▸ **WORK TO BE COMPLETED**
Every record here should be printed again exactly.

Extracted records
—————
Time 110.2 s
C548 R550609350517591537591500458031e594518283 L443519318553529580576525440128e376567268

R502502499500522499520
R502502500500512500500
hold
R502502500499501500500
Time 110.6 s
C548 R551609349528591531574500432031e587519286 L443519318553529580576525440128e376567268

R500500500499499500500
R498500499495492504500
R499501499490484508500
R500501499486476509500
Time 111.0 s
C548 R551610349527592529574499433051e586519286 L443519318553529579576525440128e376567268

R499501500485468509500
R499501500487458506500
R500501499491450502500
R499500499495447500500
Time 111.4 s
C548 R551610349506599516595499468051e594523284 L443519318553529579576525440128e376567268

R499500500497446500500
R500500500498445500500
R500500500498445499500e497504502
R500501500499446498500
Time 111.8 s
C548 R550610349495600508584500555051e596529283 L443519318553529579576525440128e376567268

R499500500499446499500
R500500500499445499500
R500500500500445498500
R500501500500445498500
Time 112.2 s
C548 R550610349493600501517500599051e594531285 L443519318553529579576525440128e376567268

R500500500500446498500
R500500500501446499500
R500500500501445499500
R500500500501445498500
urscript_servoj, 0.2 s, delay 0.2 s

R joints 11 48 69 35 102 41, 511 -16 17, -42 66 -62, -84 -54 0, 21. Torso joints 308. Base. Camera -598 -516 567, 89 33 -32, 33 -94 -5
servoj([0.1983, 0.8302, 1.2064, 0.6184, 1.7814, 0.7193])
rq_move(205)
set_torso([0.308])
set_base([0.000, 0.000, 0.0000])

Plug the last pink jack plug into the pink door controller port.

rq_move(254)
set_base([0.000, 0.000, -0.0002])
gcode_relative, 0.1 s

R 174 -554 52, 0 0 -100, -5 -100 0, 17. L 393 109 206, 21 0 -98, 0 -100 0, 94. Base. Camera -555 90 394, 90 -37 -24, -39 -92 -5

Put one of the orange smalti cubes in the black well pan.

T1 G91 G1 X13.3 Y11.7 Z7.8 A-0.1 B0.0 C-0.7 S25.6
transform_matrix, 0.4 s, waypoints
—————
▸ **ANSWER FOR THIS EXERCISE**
Time 110.2 s
C548 R550609350517591537591500458031e594518283 L443519318553529580576525440128e376567268

R502502499500522499520
R502502500500512500500
hold
R502502500499501500500
Time 110.6 s
C548 R551609349528591531574500432031e587519286 L443519318553529580576525440128e376567268

R500500500499499500500
R498500499495492504500
R499501499490484508500
R500501499486476509500
Time 111.0 s
C548 R551610349527592529574499433051e586519286 L443519318553529579576525440128e376567268

R499501500485468509500
R499501500487458506500
R500501499491450502500
R499500499495447500500
Time 111.4 s
C548 R551610349506599516595499468051e594523284 L443519318553529579576525440128e376567268

R499500500497446500500
R500500500498445500500
R500500500498445499500e497504502
R500501500499446498500
Time 111.8 s
C548 R550610349495600508584500555051e596529283 L443519318553529579576525440128e376567268

R499500500499446499500
R500500500499445499500
R500500500500445498500
R500501500500445498500
Time 112.2 s
C548 R550610349493600501517500599051e594531285 L443519318553529579576525440128e376567268

R500500500500446498500
R500500500501446499500
R500500500501445499500
R500500500501445498500
urscript_servoj, 0.2 s, delay 0.2 s

R joints 11 48 69 35 102 41, 511 -16 17, -42 66 -62, -84 -54 0, 21. Torso joints 308. Base. Camera -598 -516 567, 89 33 -32, 33 -94 -5
servoj([0.1983, 0.8302, 1.2064, 0.6184, 1.7814, 0.7193])
rq_move(205)
set_torso([0.308])
set_base([0.000, 0.000, 0.0000])

Plug the last pink jack plug into the pink door controller port.

rq_move(254)
set_base([0.000, 0.000, -0.0002])
gcode_relative, 0.1 s

R 174 -554 52, 0 0 -100, -5 -100 0, 17. L 393 109 206, 21 0 -98, 0 -100 0, 94. Base. Camera -555 90 394, 90 -37 -24, -39 -92 -5

Put one of the orange smalti cubes in the black well pan.

T1 G91 G1 X13.3 Y11.7 Z7.8 A-0.1 B0.0 C-0.7 S25.6
transform_matrix, 0.4 s, waypoints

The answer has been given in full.